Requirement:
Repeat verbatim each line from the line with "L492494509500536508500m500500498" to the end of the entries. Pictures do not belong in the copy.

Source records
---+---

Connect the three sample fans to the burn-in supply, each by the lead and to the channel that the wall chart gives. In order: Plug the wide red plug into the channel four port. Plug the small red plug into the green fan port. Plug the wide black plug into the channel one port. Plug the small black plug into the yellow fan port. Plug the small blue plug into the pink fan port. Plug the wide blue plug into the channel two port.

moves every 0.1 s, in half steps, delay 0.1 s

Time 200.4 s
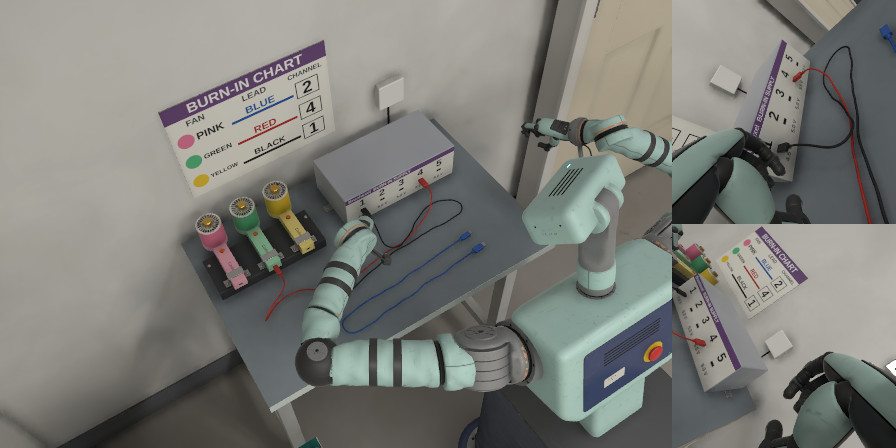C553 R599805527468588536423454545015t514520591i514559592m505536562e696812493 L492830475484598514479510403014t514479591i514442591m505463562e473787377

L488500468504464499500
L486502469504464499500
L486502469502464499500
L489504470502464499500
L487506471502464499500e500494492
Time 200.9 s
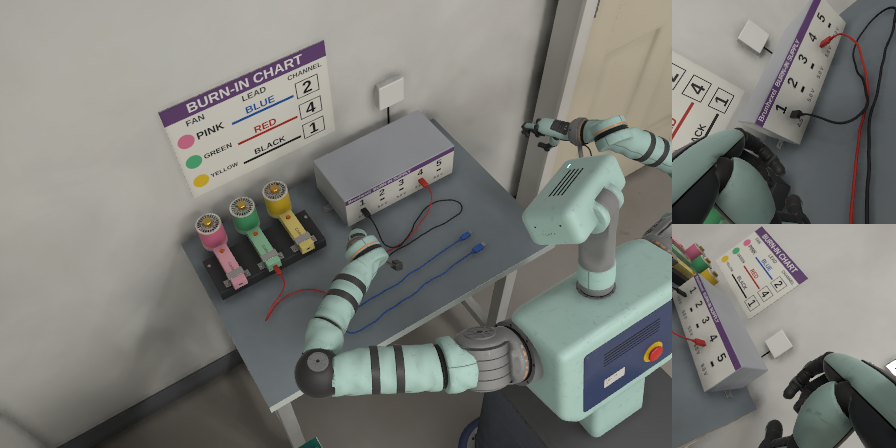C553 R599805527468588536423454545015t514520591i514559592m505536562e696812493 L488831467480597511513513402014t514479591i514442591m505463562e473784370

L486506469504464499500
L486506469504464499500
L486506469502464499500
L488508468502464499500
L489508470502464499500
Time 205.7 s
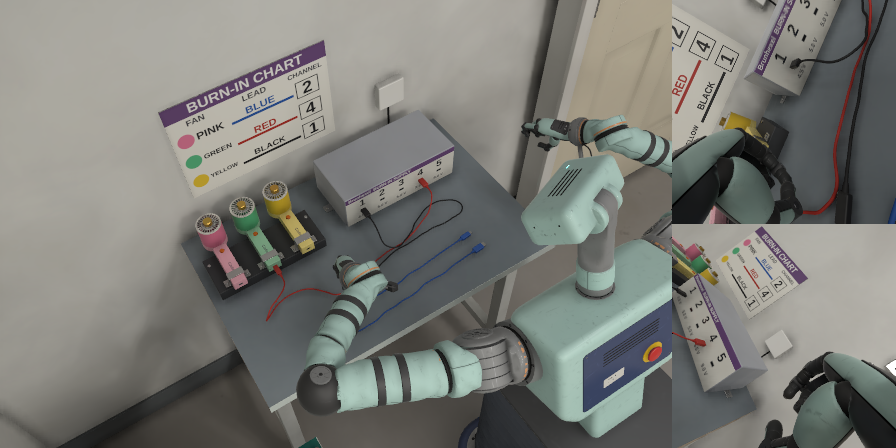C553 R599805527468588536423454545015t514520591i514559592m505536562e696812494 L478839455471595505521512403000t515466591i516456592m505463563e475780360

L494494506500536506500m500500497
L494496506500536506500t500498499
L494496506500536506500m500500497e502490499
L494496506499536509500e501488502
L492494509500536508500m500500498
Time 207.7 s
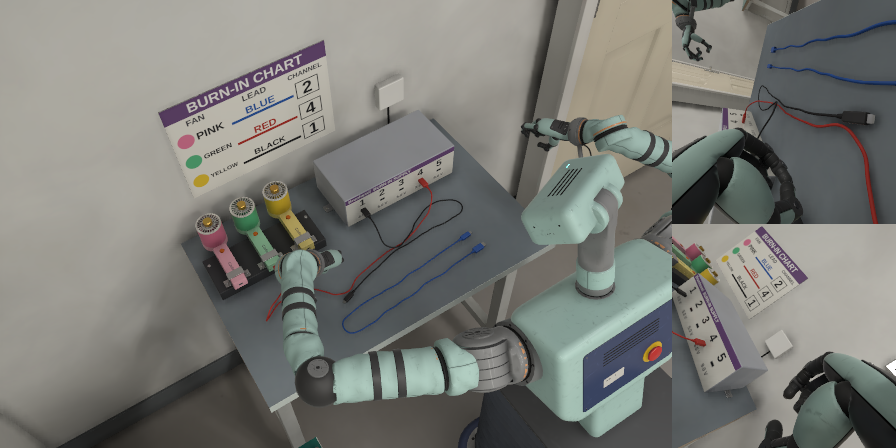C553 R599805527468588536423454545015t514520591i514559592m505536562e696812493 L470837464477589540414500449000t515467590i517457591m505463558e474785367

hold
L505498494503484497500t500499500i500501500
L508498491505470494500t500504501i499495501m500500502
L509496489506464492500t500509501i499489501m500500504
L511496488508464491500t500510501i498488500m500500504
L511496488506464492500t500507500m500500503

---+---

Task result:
L492494509500536508500m500500498
Time 207.7 s
C553 R599805527468588536423454545015t514520591i514559592m505536562e696812493 L470837464477589540414500449000t515467590i517457591m505463558e474785367

hold
L505498494503484497500t500499500i500501500
L508498491505470494500t500504501i499495501m500500502
L509496489506464492500t500509501i499489501m500500504
L511496488508464491500t500510501i498488500m500500504
L511496488506464492500t500507500m500500503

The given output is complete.